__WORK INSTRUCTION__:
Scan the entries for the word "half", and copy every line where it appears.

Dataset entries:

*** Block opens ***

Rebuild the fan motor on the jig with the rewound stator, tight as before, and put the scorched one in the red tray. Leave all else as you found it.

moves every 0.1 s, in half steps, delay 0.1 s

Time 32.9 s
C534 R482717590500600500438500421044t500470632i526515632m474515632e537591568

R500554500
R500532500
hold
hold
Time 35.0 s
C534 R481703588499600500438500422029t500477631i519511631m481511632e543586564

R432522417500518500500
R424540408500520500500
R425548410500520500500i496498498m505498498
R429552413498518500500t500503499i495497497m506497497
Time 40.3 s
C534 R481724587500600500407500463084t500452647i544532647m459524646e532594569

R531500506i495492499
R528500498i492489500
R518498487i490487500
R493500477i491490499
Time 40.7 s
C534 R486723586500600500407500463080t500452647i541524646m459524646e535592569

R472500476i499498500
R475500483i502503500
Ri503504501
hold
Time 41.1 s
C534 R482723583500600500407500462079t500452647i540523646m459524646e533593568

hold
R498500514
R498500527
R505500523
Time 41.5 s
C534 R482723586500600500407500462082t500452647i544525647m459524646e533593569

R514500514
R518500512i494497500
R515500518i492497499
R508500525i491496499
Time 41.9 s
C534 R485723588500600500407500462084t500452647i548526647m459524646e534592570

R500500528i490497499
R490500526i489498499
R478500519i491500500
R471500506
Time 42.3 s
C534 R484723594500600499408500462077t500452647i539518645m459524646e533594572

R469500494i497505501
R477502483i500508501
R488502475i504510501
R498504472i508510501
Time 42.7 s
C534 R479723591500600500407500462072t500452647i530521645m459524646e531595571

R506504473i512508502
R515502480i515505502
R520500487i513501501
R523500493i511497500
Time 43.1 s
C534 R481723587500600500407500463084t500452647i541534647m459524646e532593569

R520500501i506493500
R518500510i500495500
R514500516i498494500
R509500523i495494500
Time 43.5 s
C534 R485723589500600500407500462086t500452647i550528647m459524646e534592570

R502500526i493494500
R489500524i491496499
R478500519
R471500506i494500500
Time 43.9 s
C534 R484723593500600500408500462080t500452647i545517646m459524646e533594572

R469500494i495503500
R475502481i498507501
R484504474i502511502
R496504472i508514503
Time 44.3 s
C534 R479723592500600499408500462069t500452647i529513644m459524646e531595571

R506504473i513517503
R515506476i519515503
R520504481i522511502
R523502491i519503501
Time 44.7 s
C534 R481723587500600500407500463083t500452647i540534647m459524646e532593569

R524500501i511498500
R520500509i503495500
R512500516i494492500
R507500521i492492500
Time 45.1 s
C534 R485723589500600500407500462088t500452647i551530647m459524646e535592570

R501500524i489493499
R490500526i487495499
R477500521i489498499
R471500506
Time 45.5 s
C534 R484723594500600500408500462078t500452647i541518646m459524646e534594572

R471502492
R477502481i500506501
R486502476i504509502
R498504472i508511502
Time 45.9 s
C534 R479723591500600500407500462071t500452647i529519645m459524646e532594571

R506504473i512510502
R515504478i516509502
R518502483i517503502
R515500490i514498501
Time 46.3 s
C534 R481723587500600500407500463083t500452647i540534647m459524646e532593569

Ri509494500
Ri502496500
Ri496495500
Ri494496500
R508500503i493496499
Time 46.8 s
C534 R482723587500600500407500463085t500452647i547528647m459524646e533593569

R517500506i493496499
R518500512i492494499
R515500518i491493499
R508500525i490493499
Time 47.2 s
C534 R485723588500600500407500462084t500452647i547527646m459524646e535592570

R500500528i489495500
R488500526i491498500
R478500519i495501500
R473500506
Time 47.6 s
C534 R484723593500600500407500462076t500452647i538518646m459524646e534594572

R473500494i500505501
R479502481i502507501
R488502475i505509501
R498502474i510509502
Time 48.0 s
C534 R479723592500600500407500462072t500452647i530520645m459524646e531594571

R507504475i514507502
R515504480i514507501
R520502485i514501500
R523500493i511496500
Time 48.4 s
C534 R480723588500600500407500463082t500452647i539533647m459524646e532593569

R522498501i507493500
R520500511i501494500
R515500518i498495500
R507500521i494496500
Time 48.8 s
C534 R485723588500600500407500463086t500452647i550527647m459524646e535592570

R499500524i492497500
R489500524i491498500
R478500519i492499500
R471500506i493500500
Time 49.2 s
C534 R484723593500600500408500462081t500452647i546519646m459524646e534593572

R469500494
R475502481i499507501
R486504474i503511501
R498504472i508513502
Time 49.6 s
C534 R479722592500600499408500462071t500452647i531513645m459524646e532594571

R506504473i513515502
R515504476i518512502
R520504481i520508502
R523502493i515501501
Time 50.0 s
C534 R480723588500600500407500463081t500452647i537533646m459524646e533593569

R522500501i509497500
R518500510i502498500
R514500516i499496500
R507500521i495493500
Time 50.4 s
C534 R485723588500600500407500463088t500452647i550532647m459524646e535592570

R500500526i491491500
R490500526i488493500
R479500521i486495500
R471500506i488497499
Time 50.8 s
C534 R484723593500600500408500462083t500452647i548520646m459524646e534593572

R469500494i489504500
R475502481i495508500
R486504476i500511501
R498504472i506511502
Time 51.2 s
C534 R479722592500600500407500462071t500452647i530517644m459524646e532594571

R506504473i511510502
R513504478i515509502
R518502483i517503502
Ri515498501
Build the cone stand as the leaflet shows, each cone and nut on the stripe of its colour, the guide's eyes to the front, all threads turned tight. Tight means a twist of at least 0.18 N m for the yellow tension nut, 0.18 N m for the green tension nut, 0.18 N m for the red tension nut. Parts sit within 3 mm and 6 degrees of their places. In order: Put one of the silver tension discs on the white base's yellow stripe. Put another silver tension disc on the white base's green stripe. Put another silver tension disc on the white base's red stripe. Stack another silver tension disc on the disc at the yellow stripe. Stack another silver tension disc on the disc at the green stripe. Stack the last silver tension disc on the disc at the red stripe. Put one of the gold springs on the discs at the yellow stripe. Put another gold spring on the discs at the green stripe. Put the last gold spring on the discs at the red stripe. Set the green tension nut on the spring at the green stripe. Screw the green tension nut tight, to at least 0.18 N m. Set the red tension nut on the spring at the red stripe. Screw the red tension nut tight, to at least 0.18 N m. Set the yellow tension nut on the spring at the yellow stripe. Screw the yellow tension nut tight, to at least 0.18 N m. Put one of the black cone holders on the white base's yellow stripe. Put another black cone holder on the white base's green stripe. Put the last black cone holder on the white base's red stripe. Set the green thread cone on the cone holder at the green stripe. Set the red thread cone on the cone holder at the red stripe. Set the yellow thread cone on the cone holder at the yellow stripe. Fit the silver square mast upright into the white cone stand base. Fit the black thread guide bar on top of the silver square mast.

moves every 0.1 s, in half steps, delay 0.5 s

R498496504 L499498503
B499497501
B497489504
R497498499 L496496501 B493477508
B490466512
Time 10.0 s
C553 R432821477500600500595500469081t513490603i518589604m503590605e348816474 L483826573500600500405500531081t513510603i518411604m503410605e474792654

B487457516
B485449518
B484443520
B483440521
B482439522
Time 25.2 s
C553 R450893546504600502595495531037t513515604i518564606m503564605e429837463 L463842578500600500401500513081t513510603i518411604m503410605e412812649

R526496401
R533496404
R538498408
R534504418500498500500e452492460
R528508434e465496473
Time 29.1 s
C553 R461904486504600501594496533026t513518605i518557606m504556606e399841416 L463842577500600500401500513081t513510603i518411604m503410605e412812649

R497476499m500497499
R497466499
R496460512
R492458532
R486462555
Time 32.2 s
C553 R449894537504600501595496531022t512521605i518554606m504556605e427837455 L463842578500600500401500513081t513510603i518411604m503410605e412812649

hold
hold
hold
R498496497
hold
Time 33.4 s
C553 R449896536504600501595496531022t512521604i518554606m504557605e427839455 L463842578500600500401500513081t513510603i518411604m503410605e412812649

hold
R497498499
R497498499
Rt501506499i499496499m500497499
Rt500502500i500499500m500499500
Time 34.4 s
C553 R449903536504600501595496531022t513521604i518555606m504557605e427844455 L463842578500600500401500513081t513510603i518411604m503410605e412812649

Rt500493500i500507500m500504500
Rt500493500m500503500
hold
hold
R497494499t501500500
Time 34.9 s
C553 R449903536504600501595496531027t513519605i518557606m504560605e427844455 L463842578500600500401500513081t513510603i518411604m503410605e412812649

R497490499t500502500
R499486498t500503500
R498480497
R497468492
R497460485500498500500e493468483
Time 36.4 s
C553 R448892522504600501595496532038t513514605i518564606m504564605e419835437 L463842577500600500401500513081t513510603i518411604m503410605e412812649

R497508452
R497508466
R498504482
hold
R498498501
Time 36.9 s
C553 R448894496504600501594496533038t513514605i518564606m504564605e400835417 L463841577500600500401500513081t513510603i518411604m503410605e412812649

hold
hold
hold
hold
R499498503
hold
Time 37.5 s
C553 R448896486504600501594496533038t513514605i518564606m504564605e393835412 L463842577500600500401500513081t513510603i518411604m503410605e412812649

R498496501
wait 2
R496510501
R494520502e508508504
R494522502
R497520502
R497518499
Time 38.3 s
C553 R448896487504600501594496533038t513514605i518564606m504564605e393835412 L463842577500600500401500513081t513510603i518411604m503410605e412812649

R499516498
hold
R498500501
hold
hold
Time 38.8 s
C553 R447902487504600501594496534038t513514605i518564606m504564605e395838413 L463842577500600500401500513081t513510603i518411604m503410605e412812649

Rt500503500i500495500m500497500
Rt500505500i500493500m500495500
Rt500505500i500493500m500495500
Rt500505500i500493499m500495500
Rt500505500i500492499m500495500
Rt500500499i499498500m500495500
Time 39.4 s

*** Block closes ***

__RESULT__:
moves every 0.1 s, in half steps, delay 0.1 s
moves every 0.1 s, in half steps, delay 0.5 s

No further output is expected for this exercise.